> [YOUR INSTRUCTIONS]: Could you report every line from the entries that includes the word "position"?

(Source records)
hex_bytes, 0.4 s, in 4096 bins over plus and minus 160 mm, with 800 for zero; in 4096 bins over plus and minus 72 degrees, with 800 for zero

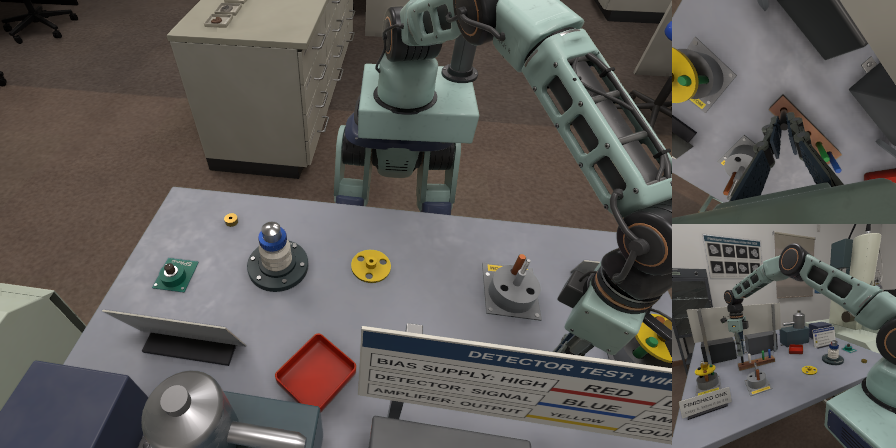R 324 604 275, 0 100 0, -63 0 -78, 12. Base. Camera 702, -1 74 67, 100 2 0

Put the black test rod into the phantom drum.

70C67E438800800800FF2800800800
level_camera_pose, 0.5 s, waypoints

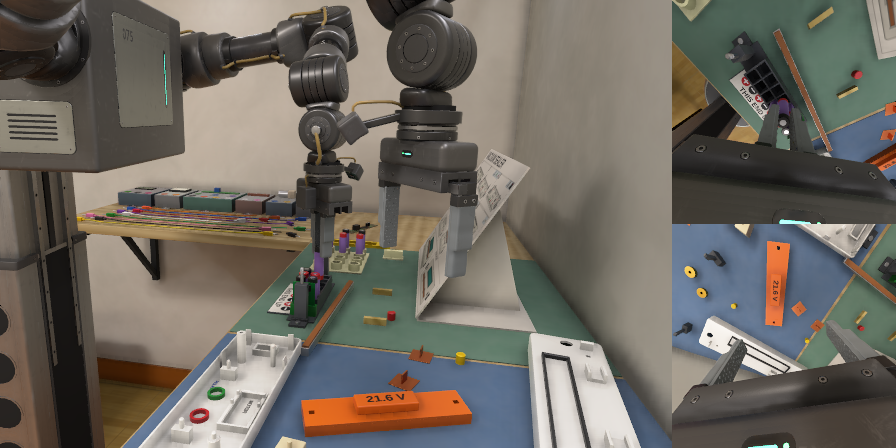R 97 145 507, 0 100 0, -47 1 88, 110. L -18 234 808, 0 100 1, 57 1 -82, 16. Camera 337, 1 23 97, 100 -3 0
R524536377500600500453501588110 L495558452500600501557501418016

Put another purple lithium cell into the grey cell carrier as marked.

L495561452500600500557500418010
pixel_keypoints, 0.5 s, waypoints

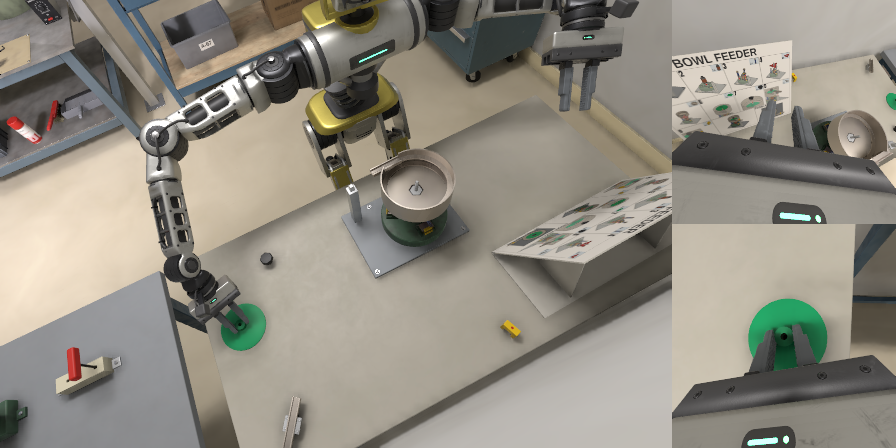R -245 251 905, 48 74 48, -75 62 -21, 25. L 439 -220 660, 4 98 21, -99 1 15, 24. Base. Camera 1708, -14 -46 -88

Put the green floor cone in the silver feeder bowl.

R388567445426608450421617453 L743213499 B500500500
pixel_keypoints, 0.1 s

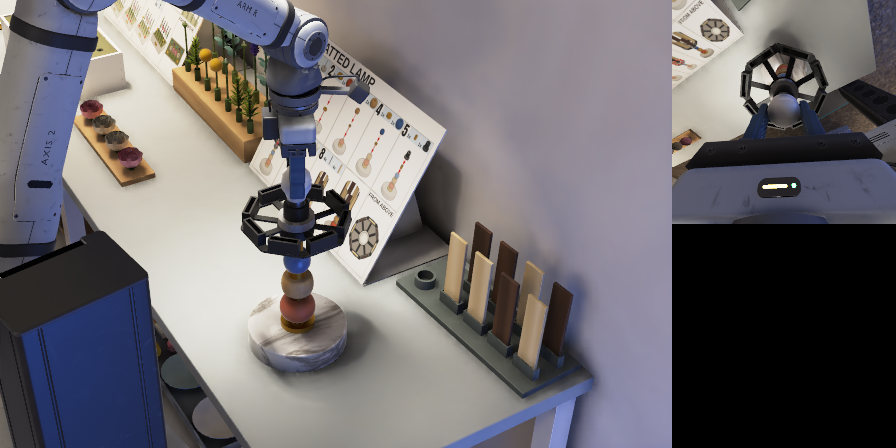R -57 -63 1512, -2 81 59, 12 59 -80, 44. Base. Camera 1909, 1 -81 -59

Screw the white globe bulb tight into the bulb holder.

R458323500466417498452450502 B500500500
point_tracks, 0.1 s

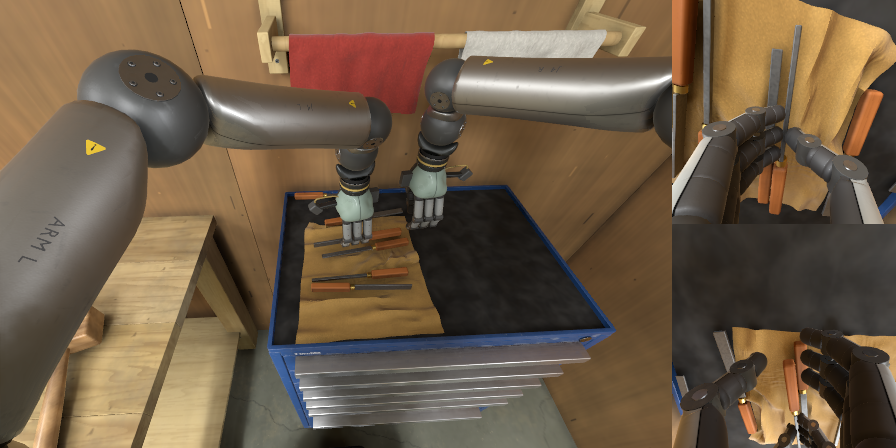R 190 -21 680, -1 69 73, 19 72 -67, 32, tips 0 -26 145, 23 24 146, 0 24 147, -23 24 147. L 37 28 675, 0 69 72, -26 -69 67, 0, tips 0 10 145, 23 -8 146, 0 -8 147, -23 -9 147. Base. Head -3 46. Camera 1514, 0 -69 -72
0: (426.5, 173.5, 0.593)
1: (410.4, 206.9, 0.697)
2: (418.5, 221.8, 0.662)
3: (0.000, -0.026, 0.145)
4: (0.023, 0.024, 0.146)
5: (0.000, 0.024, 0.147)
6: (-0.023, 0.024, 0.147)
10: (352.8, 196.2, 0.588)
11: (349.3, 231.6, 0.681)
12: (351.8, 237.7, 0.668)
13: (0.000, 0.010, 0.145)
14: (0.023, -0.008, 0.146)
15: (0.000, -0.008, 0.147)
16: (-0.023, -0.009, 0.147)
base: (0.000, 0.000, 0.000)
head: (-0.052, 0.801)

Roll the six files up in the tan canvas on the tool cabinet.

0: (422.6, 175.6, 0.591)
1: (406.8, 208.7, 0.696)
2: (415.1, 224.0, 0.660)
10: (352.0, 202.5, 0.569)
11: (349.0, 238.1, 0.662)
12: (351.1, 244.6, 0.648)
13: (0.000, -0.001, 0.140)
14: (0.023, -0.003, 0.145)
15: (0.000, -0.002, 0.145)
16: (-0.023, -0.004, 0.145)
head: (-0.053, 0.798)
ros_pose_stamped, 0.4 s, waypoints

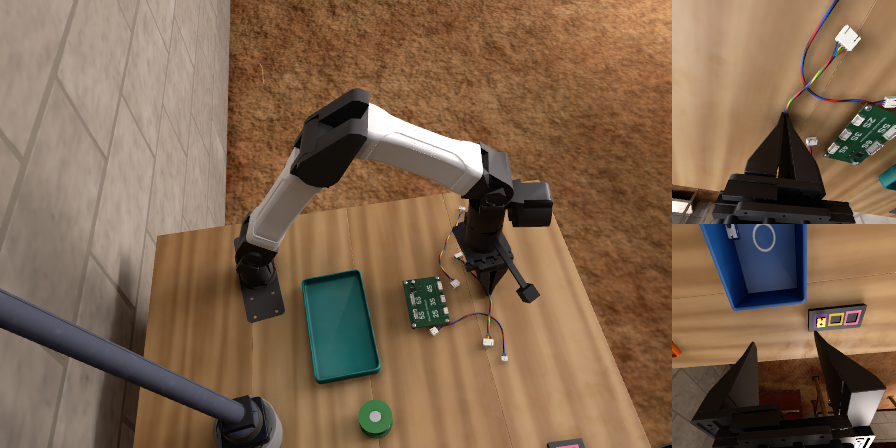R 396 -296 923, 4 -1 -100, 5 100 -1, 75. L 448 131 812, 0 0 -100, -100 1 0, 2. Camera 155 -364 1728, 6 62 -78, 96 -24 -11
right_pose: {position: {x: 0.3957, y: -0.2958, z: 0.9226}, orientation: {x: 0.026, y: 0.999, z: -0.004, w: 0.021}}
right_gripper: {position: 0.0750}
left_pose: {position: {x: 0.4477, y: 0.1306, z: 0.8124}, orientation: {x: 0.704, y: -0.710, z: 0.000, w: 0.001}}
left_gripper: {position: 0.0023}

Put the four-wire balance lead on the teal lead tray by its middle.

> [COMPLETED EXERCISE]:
right_pose: {position: {x: 0.3957, y: -0.2958, z: 0.9226}, orientation: {x: 0.026, y: 0.999, z: -0.004, w: 0.021}}
right_gripper: {position: 0.0750}
left_pose: {position: {x: 0.4477, y: 0.1306, z: 0.8124}, orientation: {x: 0.704, y: -0.710, z: 0.000, w: 0.001}}
left_gripper: {position: 0.0023}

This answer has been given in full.